Un rire joyeux s’éleva autour de la table.

Chacun respirait plus à l’aise, sentant que l’intervention du Marseillais allait mettre fin au fastidieux bavardage du médecin. Celui-ci donna tête baissée dans le piège.

— Tout à fait rien, vous exagérez, señor.

Scipion haussa dignement les épaules :

— Je n’ésagère jamais, docteur.

Les rires redoublèrent. Le ton, l’expression de la physionomie du Provençal étaient en effet impayables.

— Je vous vois venir, reprit le médecin. Vous avez en vue l’expérience de Succi, qui demeura quarante jours sans manger.

— Celui-là et d’autres.

— Mais, señor, ils buvaient. Ils absorbaient de l’eau en quantité, et l’eau, si pure soit-elle, contient toujours en suspension des corpuscules nutritifs. C’est la diète aqueuse ; la quantité de nourriture est presque nulle, mais elle n’est pas nulle.
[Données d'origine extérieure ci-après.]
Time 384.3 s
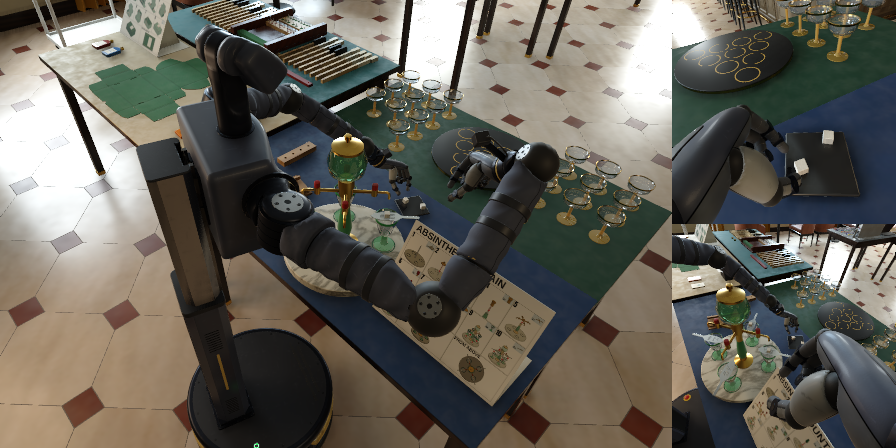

— Té, qui vous parle de cela, mon bon ; moi, je me suis soumis à la diète, absolue… sans eau.

— Ah ! ah ! s’écria le docteur, voilà un cas intéressant, et serai-je indiscret de vous demander ?…

— Il n’y a aucune indiscrétion, farfandieou.

— À vous demander combien de temps vous avez résisté à ce régime ?

Massiliague promena autour de lui un regard pétillant de malice, puis avec le plus imperturbable sang-froid ?

— J’ai résisté deux ans, ma caille ; deux années, dont une bissextile, je crois.